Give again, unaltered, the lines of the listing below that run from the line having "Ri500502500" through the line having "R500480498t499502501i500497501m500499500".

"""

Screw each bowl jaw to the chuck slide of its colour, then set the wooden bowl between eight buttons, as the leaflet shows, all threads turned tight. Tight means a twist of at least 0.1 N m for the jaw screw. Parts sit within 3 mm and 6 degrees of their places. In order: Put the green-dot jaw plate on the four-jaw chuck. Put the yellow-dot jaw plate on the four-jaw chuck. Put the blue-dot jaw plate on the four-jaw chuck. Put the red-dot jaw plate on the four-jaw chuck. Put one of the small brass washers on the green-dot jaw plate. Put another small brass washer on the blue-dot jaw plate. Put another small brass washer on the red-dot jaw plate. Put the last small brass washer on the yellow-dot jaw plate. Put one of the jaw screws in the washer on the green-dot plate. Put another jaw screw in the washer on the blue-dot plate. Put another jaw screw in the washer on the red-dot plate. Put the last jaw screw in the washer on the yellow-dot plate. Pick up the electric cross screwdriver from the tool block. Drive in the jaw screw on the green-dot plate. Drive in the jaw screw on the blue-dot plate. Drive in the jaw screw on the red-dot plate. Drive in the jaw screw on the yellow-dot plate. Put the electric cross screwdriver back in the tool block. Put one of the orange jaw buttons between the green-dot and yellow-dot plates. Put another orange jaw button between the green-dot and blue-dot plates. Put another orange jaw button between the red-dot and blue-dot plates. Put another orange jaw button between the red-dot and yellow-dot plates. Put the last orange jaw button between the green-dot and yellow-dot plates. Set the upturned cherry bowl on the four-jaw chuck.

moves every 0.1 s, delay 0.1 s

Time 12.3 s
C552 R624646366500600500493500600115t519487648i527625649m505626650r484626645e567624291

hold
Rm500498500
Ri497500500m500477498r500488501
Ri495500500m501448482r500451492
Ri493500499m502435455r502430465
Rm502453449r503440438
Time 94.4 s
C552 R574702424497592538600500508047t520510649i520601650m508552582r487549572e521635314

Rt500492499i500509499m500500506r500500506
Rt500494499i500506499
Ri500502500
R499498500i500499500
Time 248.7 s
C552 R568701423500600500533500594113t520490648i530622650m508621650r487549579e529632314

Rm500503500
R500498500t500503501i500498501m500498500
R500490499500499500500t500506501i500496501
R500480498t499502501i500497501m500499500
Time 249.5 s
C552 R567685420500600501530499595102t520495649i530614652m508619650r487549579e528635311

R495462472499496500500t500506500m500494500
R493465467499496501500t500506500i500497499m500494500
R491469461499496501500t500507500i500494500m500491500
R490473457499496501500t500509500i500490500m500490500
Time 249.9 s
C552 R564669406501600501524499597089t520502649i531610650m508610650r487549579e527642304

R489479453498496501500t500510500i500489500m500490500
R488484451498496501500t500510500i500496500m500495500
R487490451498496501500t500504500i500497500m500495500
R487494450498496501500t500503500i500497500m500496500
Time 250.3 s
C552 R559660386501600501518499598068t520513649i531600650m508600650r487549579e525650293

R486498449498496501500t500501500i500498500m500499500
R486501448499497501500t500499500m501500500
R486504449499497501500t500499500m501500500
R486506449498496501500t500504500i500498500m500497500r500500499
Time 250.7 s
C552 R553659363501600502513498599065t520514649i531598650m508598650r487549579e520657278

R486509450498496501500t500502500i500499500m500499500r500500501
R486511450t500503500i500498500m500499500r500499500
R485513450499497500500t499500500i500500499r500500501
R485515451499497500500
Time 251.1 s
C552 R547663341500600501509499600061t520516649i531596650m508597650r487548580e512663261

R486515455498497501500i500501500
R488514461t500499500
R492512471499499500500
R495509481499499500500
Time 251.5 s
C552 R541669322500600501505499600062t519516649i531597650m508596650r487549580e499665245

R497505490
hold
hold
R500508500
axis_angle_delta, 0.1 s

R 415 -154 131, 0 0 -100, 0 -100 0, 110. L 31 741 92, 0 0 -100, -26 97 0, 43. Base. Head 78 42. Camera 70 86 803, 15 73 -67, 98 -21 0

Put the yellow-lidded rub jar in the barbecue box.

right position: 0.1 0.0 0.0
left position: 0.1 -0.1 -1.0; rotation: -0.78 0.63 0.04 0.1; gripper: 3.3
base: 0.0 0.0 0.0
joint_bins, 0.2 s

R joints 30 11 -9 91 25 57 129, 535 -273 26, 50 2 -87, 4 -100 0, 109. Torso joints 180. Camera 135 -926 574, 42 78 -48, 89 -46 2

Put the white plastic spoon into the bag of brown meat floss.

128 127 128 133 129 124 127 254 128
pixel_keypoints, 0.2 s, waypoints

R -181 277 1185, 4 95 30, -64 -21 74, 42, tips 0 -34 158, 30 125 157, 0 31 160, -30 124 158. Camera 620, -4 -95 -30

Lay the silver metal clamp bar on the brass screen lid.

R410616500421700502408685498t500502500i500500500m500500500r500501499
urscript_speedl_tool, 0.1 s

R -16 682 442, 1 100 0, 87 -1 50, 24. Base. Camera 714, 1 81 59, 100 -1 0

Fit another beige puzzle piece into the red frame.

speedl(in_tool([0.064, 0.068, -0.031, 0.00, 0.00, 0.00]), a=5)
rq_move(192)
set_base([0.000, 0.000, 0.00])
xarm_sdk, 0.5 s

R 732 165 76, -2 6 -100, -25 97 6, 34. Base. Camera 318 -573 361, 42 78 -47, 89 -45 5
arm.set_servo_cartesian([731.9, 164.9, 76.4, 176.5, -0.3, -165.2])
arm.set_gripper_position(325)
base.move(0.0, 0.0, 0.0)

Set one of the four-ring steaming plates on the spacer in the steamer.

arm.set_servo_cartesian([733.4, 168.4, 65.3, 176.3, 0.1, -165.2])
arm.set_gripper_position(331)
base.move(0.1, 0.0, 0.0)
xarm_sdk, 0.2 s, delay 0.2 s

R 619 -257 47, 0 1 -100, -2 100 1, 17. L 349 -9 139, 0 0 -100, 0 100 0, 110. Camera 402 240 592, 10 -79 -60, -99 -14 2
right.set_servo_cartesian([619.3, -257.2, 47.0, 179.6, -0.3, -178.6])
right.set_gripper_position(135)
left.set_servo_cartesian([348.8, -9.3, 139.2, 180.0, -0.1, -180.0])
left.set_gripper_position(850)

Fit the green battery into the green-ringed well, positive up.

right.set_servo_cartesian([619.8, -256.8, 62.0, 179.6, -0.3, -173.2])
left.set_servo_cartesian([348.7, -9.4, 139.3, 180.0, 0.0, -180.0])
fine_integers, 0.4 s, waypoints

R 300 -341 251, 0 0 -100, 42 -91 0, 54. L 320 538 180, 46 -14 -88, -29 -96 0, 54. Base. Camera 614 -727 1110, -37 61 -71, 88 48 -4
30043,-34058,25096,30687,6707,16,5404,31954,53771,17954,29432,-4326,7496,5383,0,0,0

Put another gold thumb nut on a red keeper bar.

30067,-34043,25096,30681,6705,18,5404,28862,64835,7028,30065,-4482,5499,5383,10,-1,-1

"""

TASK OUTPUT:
Ri500502500
R499498500i500499500
Time 248.7 s
C552 R568701423500600500533500594113t520490648i530622650m508621650r487549579e529632314

Rm500503500
R500498500t500503501i500498501m500498500
R500490499500499500500t500506501i500496501
R500480498t499502501i500497501m500499500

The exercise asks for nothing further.